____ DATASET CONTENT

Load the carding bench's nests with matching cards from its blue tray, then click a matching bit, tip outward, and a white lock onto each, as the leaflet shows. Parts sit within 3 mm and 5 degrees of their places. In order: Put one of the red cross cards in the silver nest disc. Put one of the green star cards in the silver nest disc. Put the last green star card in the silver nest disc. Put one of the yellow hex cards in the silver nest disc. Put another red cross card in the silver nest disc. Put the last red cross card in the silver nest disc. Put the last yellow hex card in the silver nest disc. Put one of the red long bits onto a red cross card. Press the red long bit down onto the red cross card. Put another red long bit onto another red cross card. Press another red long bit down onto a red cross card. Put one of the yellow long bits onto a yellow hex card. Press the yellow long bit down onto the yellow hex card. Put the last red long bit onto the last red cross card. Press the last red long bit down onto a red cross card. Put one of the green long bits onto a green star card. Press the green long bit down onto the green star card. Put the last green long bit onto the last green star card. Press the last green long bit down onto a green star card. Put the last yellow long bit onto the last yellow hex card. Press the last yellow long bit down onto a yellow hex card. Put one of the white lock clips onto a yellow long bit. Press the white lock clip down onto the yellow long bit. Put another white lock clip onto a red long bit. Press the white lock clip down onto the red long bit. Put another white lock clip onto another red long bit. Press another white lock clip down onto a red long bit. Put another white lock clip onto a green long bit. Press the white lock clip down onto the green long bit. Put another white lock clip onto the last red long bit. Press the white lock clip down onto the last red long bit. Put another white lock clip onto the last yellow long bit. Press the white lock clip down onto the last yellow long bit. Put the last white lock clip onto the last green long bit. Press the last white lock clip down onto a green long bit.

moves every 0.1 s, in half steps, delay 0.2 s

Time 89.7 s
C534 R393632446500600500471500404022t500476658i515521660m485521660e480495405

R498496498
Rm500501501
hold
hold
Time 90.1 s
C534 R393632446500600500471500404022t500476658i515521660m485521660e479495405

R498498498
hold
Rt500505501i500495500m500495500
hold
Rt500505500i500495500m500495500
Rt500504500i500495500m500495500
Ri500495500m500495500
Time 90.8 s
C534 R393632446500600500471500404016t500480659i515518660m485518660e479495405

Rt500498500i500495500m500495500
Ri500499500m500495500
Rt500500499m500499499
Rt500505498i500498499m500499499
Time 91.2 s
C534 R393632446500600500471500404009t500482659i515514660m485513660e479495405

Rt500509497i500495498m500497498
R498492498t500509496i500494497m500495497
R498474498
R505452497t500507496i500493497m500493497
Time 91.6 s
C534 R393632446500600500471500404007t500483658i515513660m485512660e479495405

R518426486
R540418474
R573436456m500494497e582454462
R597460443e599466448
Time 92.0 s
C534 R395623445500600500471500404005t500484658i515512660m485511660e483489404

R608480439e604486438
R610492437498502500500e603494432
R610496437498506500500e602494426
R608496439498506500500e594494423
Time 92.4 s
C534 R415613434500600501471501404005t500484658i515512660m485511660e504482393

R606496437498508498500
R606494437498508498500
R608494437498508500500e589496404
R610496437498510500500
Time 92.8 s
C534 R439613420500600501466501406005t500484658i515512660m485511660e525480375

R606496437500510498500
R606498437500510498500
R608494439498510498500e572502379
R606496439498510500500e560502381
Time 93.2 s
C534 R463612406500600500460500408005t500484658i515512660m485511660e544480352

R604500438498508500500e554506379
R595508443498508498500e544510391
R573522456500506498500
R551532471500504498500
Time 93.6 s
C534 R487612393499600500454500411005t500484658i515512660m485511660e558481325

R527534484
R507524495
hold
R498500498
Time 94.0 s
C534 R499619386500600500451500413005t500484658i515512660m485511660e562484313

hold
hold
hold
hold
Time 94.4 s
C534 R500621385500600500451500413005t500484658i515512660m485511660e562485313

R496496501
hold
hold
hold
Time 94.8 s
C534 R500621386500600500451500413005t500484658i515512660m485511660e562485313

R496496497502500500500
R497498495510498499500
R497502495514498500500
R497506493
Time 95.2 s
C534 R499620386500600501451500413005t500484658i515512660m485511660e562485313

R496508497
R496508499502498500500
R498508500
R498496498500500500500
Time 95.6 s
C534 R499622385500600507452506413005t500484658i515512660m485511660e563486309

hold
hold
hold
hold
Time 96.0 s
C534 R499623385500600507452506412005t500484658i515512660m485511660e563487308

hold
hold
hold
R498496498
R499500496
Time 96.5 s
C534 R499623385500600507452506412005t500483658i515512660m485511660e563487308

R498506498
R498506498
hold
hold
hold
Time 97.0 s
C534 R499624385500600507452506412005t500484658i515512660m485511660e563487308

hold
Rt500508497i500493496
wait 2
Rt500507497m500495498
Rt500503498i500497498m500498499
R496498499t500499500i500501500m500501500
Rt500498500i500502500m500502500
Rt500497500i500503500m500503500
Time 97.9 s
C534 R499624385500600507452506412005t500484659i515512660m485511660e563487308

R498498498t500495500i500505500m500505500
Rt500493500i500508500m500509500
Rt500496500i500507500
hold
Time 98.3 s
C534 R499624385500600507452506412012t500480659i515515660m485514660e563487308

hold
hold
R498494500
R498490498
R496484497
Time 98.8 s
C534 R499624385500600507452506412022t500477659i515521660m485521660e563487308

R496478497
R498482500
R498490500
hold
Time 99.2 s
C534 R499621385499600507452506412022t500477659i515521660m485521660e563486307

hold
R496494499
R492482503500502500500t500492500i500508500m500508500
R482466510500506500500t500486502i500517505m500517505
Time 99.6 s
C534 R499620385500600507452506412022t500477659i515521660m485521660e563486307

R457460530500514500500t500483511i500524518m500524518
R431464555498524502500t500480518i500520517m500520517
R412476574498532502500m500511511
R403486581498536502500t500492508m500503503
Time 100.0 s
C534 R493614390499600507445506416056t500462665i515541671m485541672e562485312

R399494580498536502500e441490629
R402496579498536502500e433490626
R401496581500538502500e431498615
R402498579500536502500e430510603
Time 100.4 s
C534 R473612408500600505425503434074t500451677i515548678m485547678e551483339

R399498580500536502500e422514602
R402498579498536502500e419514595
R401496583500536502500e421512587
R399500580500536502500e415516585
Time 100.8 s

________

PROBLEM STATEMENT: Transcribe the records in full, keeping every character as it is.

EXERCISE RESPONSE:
Load the carding bench's nests with matching cards from its blue tray, then click a matching bit, tip outward, and a white lock onto each, as the leaflet shows. Parts sit within 3 mm and 5 degrees of their places. In order: Put one of the red cross cards in the silver nest disc. Put one of the green star cards in the silver nest disc. Put the last green star card in the silver nest disc. Put one of the yellow hex cards in the silver nest disc. Put another red cross card in the silver nest disc. Put the last red cross card in the silver nest disc. Put the last yellow hex card in the silver nest disc. Put one of the red long bits onto a red cross card. Press the red long bit down onto the red cross card. Put another red long bit onto another red cross card. Press another red long bit down onto a red cross card. Put one of the yellow long bits onto a yellow hex card. Press the yellow long bit down onto the yellow hex card. Put the last red long bit onto the last red cross card. Press the last red long bit down onto a red cross card. Put one of the green long bits onto a green star card. Press the green long bit down onto the green star card. Put the last green long bit onto the last green star card. Press the last green long bit down onto a green star card. Put the last yellow long bit onto the last yellow hex card. Press the last yellow long bit down onto a yellow hex card. Put one of the white lock clips onto a yellow long bit. Press the white lock clip down onto the yellow long bit. Put another white lock clip onto a red long bit. Press the white lock clip down onto the red long bit. Put another white lock clip onto another red long bit. Press another white lock clip down onto a red long bit. Put another white lock clip onto a green long bit. Press the white lock clip down onto the green long bit. Put another white lock clip onto the last red long bit. Press the white lock clip down onto the last red long bit. Put another white lock clip onto the last yellow long bit. Press the white lock clip down onto the last yellow long bit. Put the last white lock clip onto the last green long bit. Press the last white lock clip down onto a green long bit.

moves every 0.1 s, in half steps, delay 0.2 s

Time 89.7 s
C534 R393632446500600500471500404022t500476658i515521660m485521660e480495405

R498496498
Rm500501501
hold
hold
Time 90.1 s
C534 R393632446500600500471500404022t500476658i515521660m485521660e479495405

R498498498
hold
Rt500505501i500495500m500495500
hold
Rt500505500i500495500m500495500
Rt500504500i500495500m500495500
Ri500495500m500495500
Time 90.8 s
C534 R393632446500600500471500404016t500480659i515518660m485518660e479495405

Rt500498500i500495500m500495500
Ri500499500m500495500
Rt500500499m500499499
Rt500505498i500498499m500499499
Time 91.2 s
C534 R393632446500600500471500404009t500482659i515514660m485513660e479495405

Rt500509497i500495498m500497498
R498492498t500509496i500494497m500495497
R498474498
R505452497t500507496i500493497m500493497
Time 91.6 s
C534 R393632446500600500471500404007t500483658i515513660m485512660e479495405

R518426486
R540418474
R573436456m500494497e582454462
R597460443e599466448
Time 92.0 s
C534 R395623445500600500471500404005t500484658i515512660m485511660e483489404

R608480439e604486438
R610492437498502500500e603494432
R610496437498506500500e602494426
R608496439498506500500e594494423
Time 92.4 s
C534 R415613434500600501471501404005t500484658i515512660m485511660e504482393

R606496437498508498500
R606494437498508498500
R608494437498508500500e589496404
R610496437498510500500
Time 92.8 s
C534 R439613420500600501466501406005t500484658i515512660m485511660e525480375

R606496437500510498500
R606498437500510498500
R608494439498510498500e572502379
R606496439498510500500e560502381
Time 93.2 s
C534 R463612406500600500460500408005t500484658i515512660m485511660e544480352

R604500438498508500500e554506379
R595508443498508498500e544510391
R573522456500506498500
R551532471500504498500
Time 93.6 s
C534 R487612393499600500454500411005t500484658i515512660m485511660e558481325

R527534484
R507524495
hold
R498500498
Time 94.0 s
C534 R499619386500600500451500413005t500484658i515512660m485511660e562484313

hold
hold
hold
hold
Time 94.4 s
C534 R500621385500600500451500413005t500484658i515512660m485511660e562485313

R496496501
hold
hold
hold
Time 94.8 s
C534 R500621386500600500451500413005t500484658i515512660m485511660e562485313

R496496497502500500500
R497498495510498499500
R497502495514498500500
R497506493
Time 95.2 s
C534 R499620386500600501451500413005t500484658i515512660m485511660e562485313

R496508497
R496508499502498500500
R498508500
R498496498500500500500
Time 95.6 s
C534 R499622385500600507452506413005t500484658i515512660m485511660e563486309

hold
hold
hold
hold
Time 96.0 s
C534 R499623385500600507452506412005t500484658i515512660m485511660e563487308

hold
hold
hold
R498496498
R499500496
Time 96.5 s
C534 R499623385500600507452506412005t500483658i515512660m485511660e563487308

R498506498
R498506498
hold
hold
hold
Time 97.0 s
C534 R499624385500600507452506412005t500484658i515512660m485511660e563487308

hold
Rt500508497i500493496
wait 2
Rt500507497m500495498
Rt500503498i500497498m500498499
R496498499t500499500i500501500m500501500
Rt500498500i500502500m500502500
Rt500497500i500503500m500503500
Time 97.9 s
C534 R499624385500600507452506412005t500484659i515512660m485511660e563487308

R498498498t500495500i500505500m500505500
Rt500493500i500508500m500509500
Rt500496500i500507500
hold
Time 98.3 s
C534 R499624385500600507452506412012t500480659i515515660m485514660e563487308

hold
hold
R498494500
R498490498
R496484497
Time 98.8 s
C534 R499624385500600507452506412022t500477659i515521660m485521660e563487308

R496478497
R498482500
R498490500
hold
Time 99.2 s
C534 R499621385499600507452506412022t500477659i515521660m485521660e563486307

hold
R496494499
R492482503500502500500t500492500i500508500m500508500
R482466510500506500500t500486502i500517505m500517505
Time 99.6 s
C534 R499620385500600507452506412022t500477659i515521660m485521660e563486307

R457460530500514500500t500483511i500524518m500524518
R431464555498524502500t500480518i500520517m500520517
R412476574498532502500m500511511
R403486581498536502500t500492508m500503503
Time 100.0 s
C534 R493614390499600507445506416056t500462665i515541671m485541672e562485312

R399494580498536502500e441490629
R402496579498536502500e433490626
R401496581500538502500e431498615
R402498579500536502500e430510603
Time 100.4 s
C534 R473612408500600505425503434074t500451677i515548678m485547678e551483339

R399498580500536502500e422514602
R402498579498536502500e419514595
R401496583500536502500e421512587
R399500580500536502500e415516585
Time 100.8 s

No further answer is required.